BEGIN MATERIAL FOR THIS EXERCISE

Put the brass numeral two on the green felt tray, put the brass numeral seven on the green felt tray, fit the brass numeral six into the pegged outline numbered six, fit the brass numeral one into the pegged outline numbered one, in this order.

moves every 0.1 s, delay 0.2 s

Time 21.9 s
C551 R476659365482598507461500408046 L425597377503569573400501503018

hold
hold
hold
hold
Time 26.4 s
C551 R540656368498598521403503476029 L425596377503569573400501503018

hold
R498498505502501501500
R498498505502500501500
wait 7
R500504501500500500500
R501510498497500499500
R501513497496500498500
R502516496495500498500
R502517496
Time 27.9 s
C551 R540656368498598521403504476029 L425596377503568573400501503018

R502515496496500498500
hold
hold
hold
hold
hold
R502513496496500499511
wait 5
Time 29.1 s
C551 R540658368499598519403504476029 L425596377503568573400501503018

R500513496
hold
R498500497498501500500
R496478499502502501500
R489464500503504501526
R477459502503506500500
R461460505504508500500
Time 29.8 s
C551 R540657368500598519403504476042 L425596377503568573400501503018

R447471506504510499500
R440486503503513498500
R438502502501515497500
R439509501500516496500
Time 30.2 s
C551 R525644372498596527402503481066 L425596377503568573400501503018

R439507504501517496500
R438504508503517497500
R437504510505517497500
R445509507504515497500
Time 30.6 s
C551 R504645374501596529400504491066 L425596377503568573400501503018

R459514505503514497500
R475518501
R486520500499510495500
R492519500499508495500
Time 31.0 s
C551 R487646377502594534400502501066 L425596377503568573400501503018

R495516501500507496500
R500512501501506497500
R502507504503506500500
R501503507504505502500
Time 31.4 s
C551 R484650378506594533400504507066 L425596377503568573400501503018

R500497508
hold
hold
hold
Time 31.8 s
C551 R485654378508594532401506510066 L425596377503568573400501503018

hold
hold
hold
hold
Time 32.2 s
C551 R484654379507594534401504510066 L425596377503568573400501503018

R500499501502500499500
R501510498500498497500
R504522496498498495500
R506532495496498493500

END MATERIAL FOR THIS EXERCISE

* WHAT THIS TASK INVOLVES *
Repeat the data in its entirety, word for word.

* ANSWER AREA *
Put the brass numeral two on the green felt tray, put the brass numeral seven on the green felt tray, fit the brass numeral six into the pegged outline numbered six, fit the brass numeral one into the pegged outline numbered one, in this order.

moves every 0.1 s, delay 0.2 s

Time 21.9 s
C551 R476659365482598507461500408046 L425597377503569573400501503018

hold
hold
hold
hold
Time 26.4 s
C551 R540656368498598521403503476029 L425596377503569573400501503018

hold
R498498505502501501500
R498498505502500501500
wait 7
R500504501500500500500
R501510498497500499500
R501513497496500498500
R502516496495500498500
R502517496
Time 27.9 s
C551 R540656368498598521403504476029 L425596377503568573400501503018

R502515496496500498500
hold
hold
hold
hold
hold
R502513496496500499511
wait 5
Time 29.1 s
C551 R540658368499598519403504476029 L425596377503568573400501503018

R500513496
hold
R498500497498501500500
R496478499502502501500
R489464500503504501526
R477459502503506500500
R461460505504508500500
Time 29.8 s
C551 R540657368500598519403504476042 L425596377503568573400501503018

R447471506504510499500
R440486503503513498500
R438502502501515497500
R439509501500516496500
Time 30.2 s
C551 R525644372498596527402503481066 L425596377503568573400501503018

R439507504501517496500
R438504508503517497500
R437504510505517497500
R445509507504515497500
Time 30.6 s
C551 R504645374501596529400504491066 L425596377503568573400501503018

R459514505503514497500
R475518501
R486520500499510495500
R492519500499508495500
Time 31.0 s
C551 R487646377502594534400502501066 L425596377503568573400501503018

R495516501500507496500
R500512501501506497500
R502507504503506500500
R501503507504505502500
Time 31.4 s
C551 R484650378506594533400504507066 L425596377503568573400501503018

R500497508
hold
hold
hold
Time 31.8 s
C551 R485654378508594532401506510066 L425596377503568573400501503018

hold
hold
hold
hold
Time 32.2 s
C551 R484654379507594534401504510066 L425596377503568573400501503018

R500499501502500499500
R501510498500498497500
R504522496498498495500
R506532495496498493500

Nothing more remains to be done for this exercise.